Right afterward, President Obama told the press that “there has to be strong and reliable protections for consumers, protections that ban unfair rate increases and forbid abusive fees and penalties.” This soaring rhetoric places a heavy burden on Mr. Obama to stand up to the giant power of the credit card bosses and their monetized allies on Capitol Hill. Yet he has shown little interest in re-instating a Presidential consumer advisor as did Lyndon Johnson with the formidable Betty Furness and as did Jimmy Carter with the legendary Esther Peterson.

Deep recession times are tough for the nation’s over 200 million consumers. Still, no consumer voice in the White House, though consumer groups asked Mr. Obama to move promptly on this tiny advocacy office months ago.

The corporate chieftains have easy access to the White House and the new President, whether these bosses come on missions demanding power or missions of beggary for bailouts. When will he meet with the leading heads of consumer protection groups with millions of dues-paying members who could give him the base to hold accountable and regulate the democracy-denying, economy-wrecking corporate supremacists?

“Where’s the Backbone?” asked Ruth Marcus, the usually-restrained lawyer-columnist for The Washington Post. On April 15, 2009 she wrote: “When will President Obama fight, and when will he fold? That’s not entirely clear-and I’m beginning to worry that there may be a little too much presidential inclination to crumple.” Ms. Marcus asserts that “for all the chest-thumping about making hard choices and taking on entrenched interests, there has been disturbingly little evidence of the new president’s willingness to do that.” This is the case even with his allies in Congress, never mind his adversaries.

Just four days later, The New York Times weighed in with a page one news article that said President Obama “is well known for bold proposals that have raised expectations, but his administration has shown a tendency for compromise and caution, and even a willingness to capitulate on some early initiatives. …His early willingness to deal or fold has left commentators, and some loyal Democrats, wondering: ‘Where’s the fight?’” Like the Post, the Times gave examples.

It is not as if Mr. Obama is lacking in public opinion support. Overall he has a 65% approval rating. People know he inherited a terrible situation here and abroad from the Bush regime and they want action.
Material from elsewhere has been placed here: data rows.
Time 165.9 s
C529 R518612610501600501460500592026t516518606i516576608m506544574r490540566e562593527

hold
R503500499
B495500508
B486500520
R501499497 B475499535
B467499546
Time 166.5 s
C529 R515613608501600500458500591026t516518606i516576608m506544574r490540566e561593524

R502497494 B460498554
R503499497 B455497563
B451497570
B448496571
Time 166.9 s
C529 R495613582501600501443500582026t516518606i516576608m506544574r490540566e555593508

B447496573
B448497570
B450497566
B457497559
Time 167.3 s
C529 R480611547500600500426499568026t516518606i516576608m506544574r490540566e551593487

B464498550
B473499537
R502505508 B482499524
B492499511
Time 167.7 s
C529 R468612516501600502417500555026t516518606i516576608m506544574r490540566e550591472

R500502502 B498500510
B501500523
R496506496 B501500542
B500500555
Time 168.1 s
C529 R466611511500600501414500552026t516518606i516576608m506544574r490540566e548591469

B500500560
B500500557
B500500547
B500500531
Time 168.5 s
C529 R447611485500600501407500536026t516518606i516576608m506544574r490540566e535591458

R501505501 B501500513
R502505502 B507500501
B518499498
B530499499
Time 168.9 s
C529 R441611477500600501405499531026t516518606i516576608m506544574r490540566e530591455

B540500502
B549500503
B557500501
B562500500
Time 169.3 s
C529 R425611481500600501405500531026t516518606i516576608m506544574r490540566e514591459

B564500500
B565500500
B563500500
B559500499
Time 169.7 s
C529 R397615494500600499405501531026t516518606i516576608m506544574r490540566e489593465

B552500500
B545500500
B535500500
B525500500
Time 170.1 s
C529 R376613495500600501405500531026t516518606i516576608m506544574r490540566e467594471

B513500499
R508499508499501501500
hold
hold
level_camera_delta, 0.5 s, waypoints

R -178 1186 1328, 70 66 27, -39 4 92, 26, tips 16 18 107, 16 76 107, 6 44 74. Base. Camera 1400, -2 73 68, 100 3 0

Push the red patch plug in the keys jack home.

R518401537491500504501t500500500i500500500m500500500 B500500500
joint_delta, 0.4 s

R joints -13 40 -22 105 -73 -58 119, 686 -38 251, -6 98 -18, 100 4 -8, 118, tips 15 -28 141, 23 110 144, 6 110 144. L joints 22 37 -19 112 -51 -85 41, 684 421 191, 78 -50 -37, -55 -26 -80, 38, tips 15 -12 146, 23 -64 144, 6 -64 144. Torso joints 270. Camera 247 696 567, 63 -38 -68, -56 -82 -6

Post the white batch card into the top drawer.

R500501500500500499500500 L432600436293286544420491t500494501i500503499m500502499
Large majorities believe America is declining, that there is too much corporate control over their lives, and that the two parties have been failing the American people.

But the President’s personality is not one to challenge concentrated power. A Zogby poll reports that only six percent of the public supports the financial bailouts for Wall Street. The vast majority of people do not think the bailouts are fair.

The upcoming 100 day mark for the Obama administration is a customary time for evaluations by the politicos, the pundits, and the civic community. While his supporters can point to the pay-equity law for women, more health insurance for poor children, and a $787 billion economic stimulus enactment, the general appraisal by the liberal-progressive intelligentsia is decidedly mixed and gentle with undiluted hope.

Mr. Obama nourishes these mixed feelings. He showed some courage when he agreed, as part of an ongoing court case, to release the four torture memos written by Bush’s Justice Department. Graphic photos of prisoner treatment in Iraq and Afghanistan are to be released next week. Yet Obama came out against a Truth Commission regarding the alleged crimes of the Bush regime and said he would “look forward and not look back.” For Obama that means immunity for anyone from the Bush Administration who may have violated the criminal laws of the land.

It is remarkable to read those oft-repeated words by lawyer Obama. Law enforcement is about looking back into the past. Investigation and prosecution obviously deals with crimes that have already occurred. That’s the constitutional duty of the President.

After 100 days it is far too early to render many judgments about Obama. One can, however, evaluate his major appointments-heavily Clintonite and corporate. One can also look at what he hasn’t gotten underway at all-such as labor law reform, a living wage, and citizen empowerment.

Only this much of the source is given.